これは「油あがり」という現象です。白い粉はブルームとも呼ばれる、りんごが成熟過程で分泌したワックス質の物質。
これが成熟していくにつれて脂肪酸で溶かされていき、油をぬったようにべたついた感じになるのです。
つまりこれはりんごが自身を乾燥から守るために出すもので、よく熟して、食べごろになったサイン。おいしさの合図なのです。
切ってみると種のまわりが透き通った蜜のような見た目になっている「蜜入りりんご」もオススメ。蜜入りといっても実は甘いのはこの蜜の部分ではありません。
蜜部分は、果糖やショ糖、ブドウ糖に変わりきれなかったソルビトールが水分をすった状態です。

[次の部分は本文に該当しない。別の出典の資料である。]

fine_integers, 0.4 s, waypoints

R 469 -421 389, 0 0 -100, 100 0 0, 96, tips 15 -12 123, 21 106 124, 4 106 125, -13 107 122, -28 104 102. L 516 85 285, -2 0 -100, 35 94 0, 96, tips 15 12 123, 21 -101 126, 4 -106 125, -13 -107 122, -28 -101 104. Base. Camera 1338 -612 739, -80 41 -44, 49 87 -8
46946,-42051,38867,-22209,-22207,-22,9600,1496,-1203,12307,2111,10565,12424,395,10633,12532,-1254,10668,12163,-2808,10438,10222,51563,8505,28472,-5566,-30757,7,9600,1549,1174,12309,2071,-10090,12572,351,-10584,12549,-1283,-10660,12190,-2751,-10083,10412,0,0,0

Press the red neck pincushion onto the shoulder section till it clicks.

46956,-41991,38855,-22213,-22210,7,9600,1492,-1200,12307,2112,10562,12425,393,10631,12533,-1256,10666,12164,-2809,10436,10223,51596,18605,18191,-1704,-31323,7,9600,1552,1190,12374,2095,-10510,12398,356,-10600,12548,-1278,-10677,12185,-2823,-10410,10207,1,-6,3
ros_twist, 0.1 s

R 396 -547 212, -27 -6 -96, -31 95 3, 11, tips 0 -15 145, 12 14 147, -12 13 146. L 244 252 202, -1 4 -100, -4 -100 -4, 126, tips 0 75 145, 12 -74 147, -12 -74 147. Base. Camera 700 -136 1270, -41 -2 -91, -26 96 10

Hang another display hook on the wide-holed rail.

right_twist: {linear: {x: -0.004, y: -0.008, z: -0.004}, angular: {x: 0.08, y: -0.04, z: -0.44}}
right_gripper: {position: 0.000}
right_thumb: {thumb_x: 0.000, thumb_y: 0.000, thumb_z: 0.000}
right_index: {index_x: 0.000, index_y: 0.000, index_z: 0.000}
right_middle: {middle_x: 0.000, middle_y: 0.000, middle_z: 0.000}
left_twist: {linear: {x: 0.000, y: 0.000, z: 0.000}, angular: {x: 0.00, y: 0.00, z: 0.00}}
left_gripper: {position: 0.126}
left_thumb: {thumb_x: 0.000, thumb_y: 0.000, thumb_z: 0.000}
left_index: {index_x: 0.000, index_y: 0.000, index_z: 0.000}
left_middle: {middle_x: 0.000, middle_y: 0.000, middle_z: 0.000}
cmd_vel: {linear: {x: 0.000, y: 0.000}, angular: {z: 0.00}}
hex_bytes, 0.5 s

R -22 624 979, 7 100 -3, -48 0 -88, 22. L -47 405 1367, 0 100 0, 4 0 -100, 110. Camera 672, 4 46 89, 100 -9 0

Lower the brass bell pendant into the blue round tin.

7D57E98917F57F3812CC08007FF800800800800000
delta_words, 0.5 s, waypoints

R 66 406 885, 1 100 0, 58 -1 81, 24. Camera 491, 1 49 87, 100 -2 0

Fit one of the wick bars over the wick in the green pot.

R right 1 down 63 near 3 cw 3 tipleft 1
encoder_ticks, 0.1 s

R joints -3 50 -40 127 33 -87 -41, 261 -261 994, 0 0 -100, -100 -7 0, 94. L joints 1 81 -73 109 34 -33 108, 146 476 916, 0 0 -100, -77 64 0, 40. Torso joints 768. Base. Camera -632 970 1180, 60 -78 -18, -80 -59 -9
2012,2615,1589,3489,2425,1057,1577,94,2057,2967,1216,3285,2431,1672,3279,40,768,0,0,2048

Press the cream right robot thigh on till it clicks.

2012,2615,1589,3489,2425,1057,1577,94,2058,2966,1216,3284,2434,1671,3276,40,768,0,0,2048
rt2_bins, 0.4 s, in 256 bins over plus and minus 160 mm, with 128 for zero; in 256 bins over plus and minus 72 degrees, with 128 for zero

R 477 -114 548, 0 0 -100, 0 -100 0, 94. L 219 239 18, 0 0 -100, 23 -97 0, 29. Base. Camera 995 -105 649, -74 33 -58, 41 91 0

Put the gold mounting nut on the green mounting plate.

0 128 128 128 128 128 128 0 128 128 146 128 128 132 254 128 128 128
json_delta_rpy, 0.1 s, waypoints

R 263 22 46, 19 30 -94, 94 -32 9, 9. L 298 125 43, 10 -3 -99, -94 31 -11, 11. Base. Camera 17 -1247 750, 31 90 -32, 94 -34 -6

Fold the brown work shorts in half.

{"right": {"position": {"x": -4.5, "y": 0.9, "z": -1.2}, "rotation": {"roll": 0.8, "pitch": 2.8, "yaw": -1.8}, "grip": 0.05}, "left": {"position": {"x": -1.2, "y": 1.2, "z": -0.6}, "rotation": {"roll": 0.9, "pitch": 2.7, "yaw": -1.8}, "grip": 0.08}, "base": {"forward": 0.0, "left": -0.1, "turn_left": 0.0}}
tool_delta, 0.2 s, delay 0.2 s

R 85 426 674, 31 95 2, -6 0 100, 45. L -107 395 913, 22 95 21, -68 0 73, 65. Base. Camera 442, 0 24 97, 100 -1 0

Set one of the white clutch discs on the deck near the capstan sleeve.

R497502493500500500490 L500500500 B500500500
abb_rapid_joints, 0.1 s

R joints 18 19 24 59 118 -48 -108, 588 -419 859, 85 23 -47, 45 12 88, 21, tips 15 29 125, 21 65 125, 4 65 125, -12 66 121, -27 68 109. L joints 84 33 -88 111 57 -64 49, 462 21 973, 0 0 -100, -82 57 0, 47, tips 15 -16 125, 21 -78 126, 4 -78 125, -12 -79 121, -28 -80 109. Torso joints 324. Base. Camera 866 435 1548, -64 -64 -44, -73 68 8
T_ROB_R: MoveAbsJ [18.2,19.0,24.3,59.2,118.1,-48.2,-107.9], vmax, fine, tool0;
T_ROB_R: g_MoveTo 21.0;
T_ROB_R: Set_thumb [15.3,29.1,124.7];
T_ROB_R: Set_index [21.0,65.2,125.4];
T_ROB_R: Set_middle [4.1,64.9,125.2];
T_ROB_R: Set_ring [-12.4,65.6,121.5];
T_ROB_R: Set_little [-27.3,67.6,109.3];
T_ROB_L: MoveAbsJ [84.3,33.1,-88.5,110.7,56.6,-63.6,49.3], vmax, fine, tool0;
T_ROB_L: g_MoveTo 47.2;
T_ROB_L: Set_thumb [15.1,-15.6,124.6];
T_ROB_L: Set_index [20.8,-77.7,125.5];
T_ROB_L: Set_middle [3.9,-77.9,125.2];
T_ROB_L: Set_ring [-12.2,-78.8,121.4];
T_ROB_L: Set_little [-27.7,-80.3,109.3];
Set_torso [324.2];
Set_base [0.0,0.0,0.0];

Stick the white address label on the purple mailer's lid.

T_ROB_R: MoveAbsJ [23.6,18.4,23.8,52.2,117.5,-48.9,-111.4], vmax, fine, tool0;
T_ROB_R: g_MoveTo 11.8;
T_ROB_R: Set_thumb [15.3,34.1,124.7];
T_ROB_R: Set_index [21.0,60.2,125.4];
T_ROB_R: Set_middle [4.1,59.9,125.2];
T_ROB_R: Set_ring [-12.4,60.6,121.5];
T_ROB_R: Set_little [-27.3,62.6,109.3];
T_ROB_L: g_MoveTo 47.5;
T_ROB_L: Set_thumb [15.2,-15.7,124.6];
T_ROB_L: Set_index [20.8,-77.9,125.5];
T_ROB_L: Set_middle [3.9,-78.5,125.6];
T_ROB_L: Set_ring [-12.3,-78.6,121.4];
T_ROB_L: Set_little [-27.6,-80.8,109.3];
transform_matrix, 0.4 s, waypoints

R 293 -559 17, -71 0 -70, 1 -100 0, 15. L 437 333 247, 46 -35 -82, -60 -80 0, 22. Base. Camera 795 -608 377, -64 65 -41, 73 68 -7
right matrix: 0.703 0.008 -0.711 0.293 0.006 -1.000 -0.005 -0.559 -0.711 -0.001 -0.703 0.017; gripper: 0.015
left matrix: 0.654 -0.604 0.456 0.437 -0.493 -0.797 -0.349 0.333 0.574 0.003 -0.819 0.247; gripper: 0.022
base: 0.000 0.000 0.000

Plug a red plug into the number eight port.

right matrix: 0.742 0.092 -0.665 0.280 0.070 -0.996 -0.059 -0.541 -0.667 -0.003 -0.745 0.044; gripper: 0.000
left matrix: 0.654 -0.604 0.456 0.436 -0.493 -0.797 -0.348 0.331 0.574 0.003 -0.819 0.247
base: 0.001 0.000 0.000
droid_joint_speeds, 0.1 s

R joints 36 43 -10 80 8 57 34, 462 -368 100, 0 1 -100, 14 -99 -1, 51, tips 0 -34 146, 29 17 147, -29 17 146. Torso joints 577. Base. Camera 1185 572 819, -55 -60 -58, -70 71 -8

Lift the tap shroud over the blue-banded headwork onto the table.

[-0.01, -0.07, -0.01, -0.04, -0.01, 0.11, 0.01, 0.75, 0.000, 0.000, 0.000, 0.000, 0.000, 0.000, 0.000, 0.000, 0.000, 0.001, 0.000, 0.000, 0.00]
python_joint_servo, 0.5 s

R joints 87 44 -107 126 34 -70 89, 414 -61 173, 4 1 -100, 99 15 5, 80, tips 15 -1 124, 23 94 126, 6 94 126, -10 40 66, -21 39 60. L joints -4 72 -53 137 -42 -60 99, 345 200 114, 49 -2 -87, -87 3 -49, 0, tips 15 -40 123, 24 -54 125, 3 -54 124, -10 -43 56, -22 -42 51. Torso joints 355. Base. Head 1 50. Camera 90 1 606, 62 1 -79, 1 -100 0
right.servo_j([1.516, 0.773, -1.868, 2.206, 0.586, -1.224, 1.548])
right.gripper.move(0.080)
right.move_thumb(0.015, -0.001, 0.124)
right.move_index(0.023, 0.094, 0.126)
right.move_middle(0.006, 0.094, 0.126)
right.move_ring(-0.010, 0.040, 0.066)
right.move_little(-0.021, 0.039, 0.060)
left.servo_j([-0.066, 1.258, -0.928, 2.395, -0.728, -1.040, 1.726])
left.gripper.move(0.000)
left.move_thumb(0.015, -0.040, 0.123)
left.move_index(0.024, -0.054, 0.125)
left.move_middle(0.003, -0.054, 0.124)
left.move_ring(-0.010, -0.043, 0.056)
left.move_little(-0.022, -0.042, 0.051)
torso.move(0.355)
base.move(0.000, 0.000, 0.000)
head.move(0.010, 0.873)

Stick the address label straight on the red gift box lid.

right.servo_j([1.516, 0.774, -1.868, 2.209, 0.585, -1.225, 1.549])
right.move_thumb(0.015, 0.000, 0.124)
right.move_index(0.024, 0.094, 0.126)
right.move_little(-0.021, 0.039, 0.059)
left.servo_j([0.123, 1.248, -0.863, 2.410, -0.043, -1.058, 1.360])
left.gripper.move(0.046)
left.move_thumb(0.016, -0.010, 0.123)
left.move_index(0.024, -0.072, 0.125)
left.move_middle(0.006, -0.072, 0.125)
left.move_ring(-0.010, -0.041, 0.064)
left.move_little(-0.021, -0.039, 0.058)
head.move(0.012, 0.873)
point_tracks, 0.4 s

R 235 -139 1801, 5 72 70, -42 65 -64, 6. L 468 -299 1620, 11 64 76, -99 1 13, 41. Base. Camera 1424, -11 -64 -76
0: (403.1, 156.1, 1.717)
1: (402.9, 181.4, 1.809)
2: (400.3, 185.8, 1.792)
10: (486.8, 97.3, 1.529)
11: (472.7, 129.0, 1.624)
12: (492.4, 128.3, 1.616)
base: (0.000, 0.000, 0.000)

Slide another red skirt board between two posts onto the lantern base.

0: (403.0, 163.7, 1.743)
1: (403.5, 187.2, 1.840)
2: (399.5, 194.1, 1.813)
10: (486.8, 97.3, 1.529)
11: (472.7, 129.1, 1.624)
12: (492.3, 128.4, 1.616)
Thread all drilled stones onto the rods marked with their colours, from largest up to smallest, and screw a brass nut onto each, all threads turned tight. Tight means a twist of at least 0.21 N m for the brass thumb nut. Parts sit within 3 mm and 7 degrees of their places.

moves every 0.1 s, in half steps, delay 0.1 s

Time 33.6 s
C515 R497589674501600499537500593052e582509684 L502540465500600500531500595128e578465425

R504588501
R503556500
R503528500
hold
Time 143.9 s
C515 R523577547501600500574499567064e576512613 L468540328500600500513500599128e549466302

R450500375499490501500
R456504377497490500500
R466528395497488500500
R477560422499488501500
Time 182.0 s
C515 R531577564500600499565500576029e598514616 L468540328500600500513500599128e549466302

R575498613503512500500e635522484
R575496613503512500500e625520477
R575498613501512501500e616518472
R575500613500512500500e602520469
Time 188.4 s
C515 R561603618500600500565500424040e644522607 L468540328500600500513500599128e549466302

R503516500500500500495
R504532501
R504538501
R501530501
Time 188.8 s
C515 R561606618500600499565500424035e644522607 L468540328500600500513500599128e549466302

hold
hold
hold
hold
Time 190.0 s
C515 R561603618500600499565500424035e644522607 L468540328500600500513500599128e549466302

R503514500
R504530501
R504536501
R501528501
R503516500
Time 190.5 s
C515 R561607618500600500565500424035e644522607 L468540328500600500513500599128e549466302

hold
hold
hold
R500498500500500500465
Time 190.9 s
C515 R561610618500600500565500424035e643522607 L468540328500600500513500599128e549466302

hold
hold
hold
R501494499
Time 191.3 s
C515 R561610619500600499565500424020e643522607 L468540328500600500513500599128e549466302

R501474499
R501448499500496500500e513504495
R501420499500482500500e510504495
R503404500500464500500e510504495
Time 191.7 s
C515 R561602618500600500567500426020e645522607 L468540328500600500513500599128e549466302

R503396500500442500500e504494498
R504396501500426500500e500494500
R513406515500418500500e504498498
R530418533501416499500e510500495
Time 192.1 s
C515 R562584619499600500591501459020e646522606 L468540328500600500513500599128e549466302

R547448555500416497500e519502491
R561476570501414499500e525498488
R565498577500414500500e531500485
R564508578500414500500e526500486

つまりこの蜜は、りんごがたっぷり光合成をして糖を蓄えた証。
ですから蜜の部分ではなく、果肉部分に甘さがきちんとあります。
りんごは寒い地方で育つ果実です。冬場であれば冷暗所で保存しましょう。
冷蔵庫の野菜室に入れる場合には、フルーツキャップをつけたまま紙袋に入れ、その上からさらにビニール袋をかけ、しっかり封を閉じておきましょう。
りんごの食べ方
りんごに限らず、果物の糖には果糖が多く含まれています。果糖の甘みを上手に感じたいのであれば、冷やすのがオススメ。果糖は温度が下がると甘みを感じやすくなるという性質があります。
ダイエットの場合は、甘いものを控えて果物に置き換えただけでグッとエネルギーを減らすことができます。
果物に甘さを感じられれば、置き換えもそんなに苦になりません。食べる前にちょっとひと手間、冷やすだけで簡単に効果を発揮してくれます。
お料理でも使えるのがりんごの優秀なところです。切ってサラダに入れたり、すりおろしてドレッシングにしたり、甘さと酸味がバランスのよい味わいにしてくれます。
火を通しても煮崩れしにくいので、肉巻きにして火を通すのもオススメです。調味料を多く使わなくてもジューシーで、お肉との相性もバツグンです。
自分で毎朝野菜ジュースを作っているという方にも、りんごはオススメ。身体に良いとは知っていても野菜を絞っただけだとどうしても青臭くて飲みにくい味になります。
毎日おいしく飲み続けたければ、りんごを足してみてはいかがでしょうか。甘みも加わりますし、フルーティーな味わいが野菜の青臭さを緩和してくれます。
切ってしばらく置くと、切り口が褐変してしまいます。すぐに使わない場合には切り口にレモン汁をかけたり、切ってから塩水につけたりして、空気との接触を断つようにしましょう。
りんご まとめ

りんごは切ると切断面が茶色く褐変してしまうので、つい水にさらしがちですが、水にさらす時間が長いとせっかくのうれしい成分が損失してしまいます。
色の変化の気にならないような利用の時はそのままにしても良いでしょう。
皮ごとがぶりとかじれる手軽さもりんごの魅力の一つ。ぜひあますところなく栄養素や成分を取り入れてください。